The story of how Progressive Computer Concepts has turned United Railway into a Linux shop.

I remember being amazed and somewhat impressed in September of 1995 when I made my first trip to the main offices of United Railway Signal Group, Inc. in Jacksonville, Florida. I was impressed that their computer network worked at all, much less that they actually got quite a bit of work done using it. United had the longest single run of 10Base-2 I had ever seen, connecting approximately 30 computers to two Novell Netware servers that lived in a halon fire-protected room at one end of the offices.

The primary server was Netware 3.12 on an Intel P90 with 64MB of RAM, three Adaptec 2940 SCSI controllers, two one gigabyte SCSI hard disks and a 20 cartridge, 26GB Maxoptix magneto-optical jukebox. One of the 1GB disks was exported from both IPX/SPX and Netware NFS as “ursgpub”, a shared network file system containing shared data and a collection of custom FoxPro applications to track such information as project flow and time sheets.

The magneto-optical jukebox was being used at about 80% capacity. Corel SCSI for Netware controlled the jukebox and used one of the 1GB disks as its “cache volume”. A DOS TSR was needed on the client side for the PCs to see the jukebox as a contiguous 26GB file system. United's Unix CAD stations needed access to data on the jukebox, as did the PC CAD stations and office PCs. Netware NFS had no knowledge of the jukebox, as the jukebox was handled entirely by the Corel SCSI NLMs. In order to allow the Unix CAD stations some limited access to that data, the jukebox's “cache volume” had to be NFS exported. NFS exporting of the cache volume from underneath Corel SCSI proved to be the source of many problems and a constant headache.

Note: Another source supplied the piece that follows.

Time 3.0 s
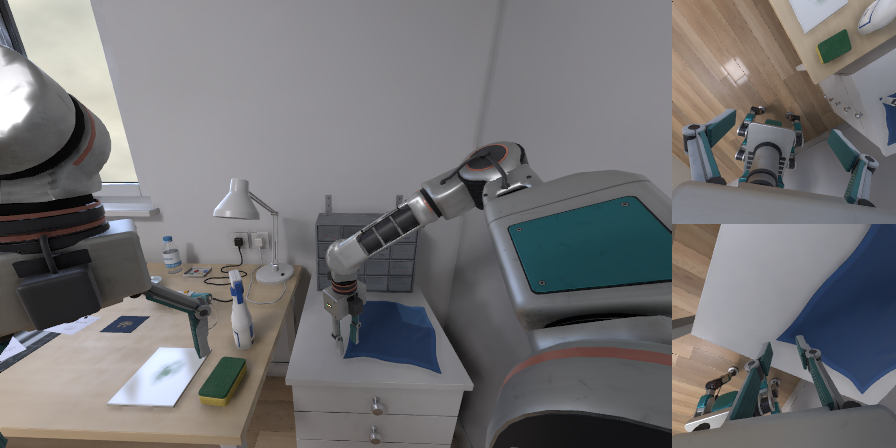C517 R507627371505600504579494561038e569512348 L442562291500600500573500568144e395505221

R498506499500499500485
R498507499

The other server, an Intel P75 with 32MB of RAM, ran Netware 4.1. Its sole responsibility was to do backups. ArcServe, the package United used for backups, could never be made to run on the Netware 3.12 server. Thus, United's only option was to purchase a 60-user license Netware 4.1 server for ArcServe and to install the WinAgent client software on each PC. ArcServe never seemed to run properly on this backup server either, crashing almost nightly with out of memory errors or hanging when a client PC's WinAgent software hung.

In mid-October of 1995 we, Progressive Computer Concepts, connected United's main office to the Internet via a dedicated ISDN line using an Ascend Pipeline 50. We installed Linux 1.2.13 on an Intel P90 with 32MB of RAM, a BusLogic 956C and a 1GB SCSI disk to handle DNS, e-mail, WWW and FTP service.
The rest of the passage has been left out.